Herbert Gentry

Herbert Gentry

Artists

Active in Paris: 1949–1968

Herbert Gentry (1919–2003) was an American painter associated with postwar abstraction, whose work combined gestural painting with figuration and calligraphic elements.

After studying in New York, Gentry moved to Paris in the late 1940s, where he became part of the international and Afro-American community of artists working in the city. Within this milieu, he was connected to a circle of expatriate artists and writers that included Beauford Delaney, James Baldwin, Ed Clark,  Barbara Chase-Riboud and Joan Mitchel.

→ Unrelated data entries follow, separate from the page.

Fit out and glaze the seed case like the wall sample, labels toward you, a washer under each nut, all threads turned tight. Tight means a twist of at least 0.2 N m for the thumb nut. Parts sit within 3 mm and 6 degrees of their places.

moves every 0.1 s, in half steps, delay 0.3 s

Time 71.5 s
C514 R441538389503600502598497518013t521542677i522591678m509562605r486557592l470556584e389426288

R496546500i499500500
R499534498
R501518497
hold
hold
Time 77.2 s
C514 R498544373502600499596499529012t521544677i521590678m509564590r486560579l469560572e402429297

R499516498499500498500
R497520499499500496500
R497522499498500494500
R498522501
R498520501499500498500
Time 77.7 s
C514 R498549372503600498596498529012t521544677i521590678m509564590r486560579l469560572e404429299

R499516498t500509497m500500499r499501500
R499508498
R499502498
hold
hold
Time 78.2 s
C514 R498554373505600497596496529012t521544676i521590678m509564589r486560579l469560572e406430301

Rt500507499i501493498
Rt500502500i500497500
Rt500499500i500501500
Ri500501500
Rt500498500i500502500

Gentry was also owner of the Chez Honey, jazz club-gallery, a gathering place for artists, writers, and musicians:

“But first Gentry drops briefly into the Dôme. Through the smoky haze and buzz of conversation, he scans the seated crowd for the other expatriate abstract painters from America who regularly stop in – Sam Francis, Al Held, Joan Mitchell, Ed Clark. Gentry spies Clark, a young African-American who studied at the Chicago Art Institute, huddled with Joan Mitchell. The two of them are discussing texture and brushwork like there’s no tomorrow; Mitchell has just ordered un scotch, her third. She downs it quickly, with cigarette puffs. “Helluvan hour;” she murmurs huskily, “but time for my Indian rope tricks again with the paint.” Kissing them on both cheeks, she glides into the darkening night. “You missed Harold Cousins,” says Clark, rubbing a daub of blue paint from his hand. « He’s off to meet his wife.”

He remained based in Europe for most of his life, contributing to the transatlantic exchange between American and European postwar art.